Furthermore, in the embodiment, the shift operation is performed using a control lever, but a pneumatic, negative pressure, hydraulic, or electric shift actuator may be used, and a manual method using a selection button may be used, or the vehicle speed may be controlled manually.

An automatic shift method based on engine output or the like may also be used.

(Effects of the Invention) - As explained above, in the transmission operation mechanism of the present invention, it is possible to set the loss stroke while leaving the shift fork behind during the initial stroke, and moreover, during the shift stroke, the shift fork can be adjusted depending on the lever ratio. Since the configuration is such that the stroke amount can be increased, it is possible to set the loss stroke without increasing the shift operation amount to the control lever or the shift actuator.

Also, during the initial stroke when the loss stroke is set, the shift fork will be left behind, so
There is no need to adjust the meshing interval of the gears, and there is no need to lengthen the transmission body in the axial direction.

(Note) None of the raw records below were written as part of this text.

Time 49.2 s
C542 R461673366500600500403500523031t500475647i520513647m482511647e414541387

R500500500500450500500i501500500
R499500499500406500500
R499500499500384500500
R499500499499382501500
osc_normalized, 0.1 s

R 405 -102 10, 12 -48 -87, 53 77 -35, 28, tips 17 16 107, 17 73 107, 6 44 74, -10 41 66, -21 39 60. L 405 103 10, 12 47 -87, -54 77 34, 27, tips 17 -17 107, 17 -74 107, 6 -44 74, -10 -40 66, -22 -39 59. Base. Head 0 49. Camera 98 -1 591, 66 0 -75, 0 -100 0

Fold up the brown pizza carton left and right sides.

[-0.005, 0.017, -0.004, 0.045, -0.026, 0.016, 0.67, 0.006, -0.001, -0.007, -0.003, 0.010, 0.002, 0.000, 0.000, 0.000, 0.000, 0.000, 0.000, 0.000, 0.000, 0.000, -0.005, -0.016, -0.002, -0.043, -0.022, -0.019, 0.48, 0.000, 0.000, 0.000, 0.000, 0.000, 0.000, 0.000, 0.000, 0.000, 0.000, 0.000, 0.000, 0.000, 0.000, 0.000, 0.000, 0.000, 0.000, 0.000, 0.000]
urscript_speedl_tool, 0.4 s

Furthermore, in the embodiment, the shift fork is a reverse shift fork, and the device is activated and operated to prevent gear noise and heat during a loss stroke, so gear noise is prevented during a reverse shift, and the reverse shift can be performed smoothly. I can do this.

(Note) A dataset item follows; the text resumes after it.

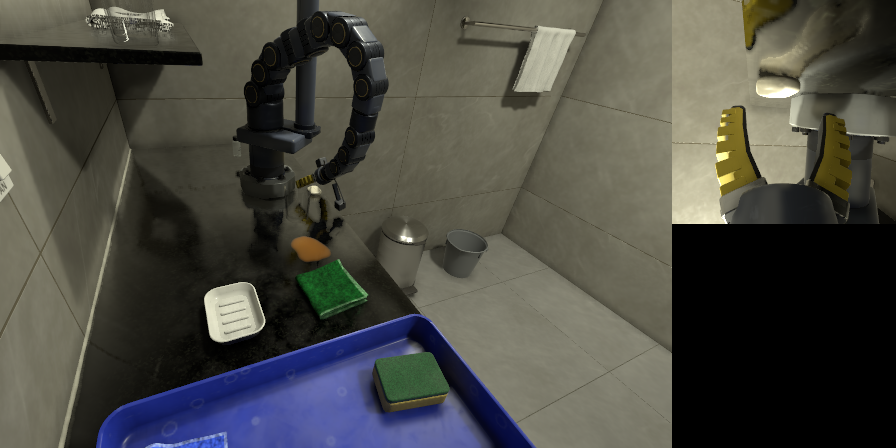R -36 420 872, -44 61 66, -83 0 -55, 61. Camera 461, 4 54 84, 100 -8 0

[Brief explanation of drawings]

Fig. 1 is an overall view showing the operating mechanism of a transmission according to an embodiment of the present invention, Fig. 2 is a skeleton showing a transmission to which the operating mechanism of the embodiment is applied, and Figs. 1 and 3 are operations of the embodiment. FIG. 4 is a side view showing the main parts of the operating mechanism of the embodiment; FIG. 5 is a side view showing the gear noise prevention device of the operating mechanism of the embodiment; FIGS. FIG. 8 is a diagram showing the operating state of the rotary lever in the operating mechanism of the embodiment.・23... Control lever 28... Reverse-5 speed shift bracket (shift bracket) 31... Reverse-5 speed fork rod (fork rod) 34... Reverse-5 speed shift fork (shift fork) 35 ...Rotating lever 41 - gate - 1st pin 42 ... 2nd pin 43 ... - 3rd pin 44 ... Support plate (case side member) it, see 2.
... Distance between fulcrums t ... Loss stroke clearance patent application Nissan Motor Co., Ltd.

Claims (1)

[Scope of Claims] 1) A transmission operation mechanism configured such that a shift bracket and a shift fork are provided on a fork rod, and the shift fork makes a shift stroke in response to a shift operation, comprising: One end is provided to be slidable relative to the fork rod, a rotating lever is interposed between the shift bracket and the shift fork, and one end of the rotating lever and the case side member are supported by a first pin. , the other end side of the rotating lever, the shift bracket and the shift fork are supported by a second pin and a third pin, and the distance between the first pin and the third pin is smaller than the distance between the supporting points of the first pin and the second pin. In addition to increasing the distance between the fulcrums, a loss stroke gap is formed between the second pin and the rotating lever to allow only the shift bracket to move slightly in the shift direction during the initial stroke. Transmission operating mechanism. 2) The transmission operating mechanism according to claim 1, wherein the shift fork is a reverse shift fork.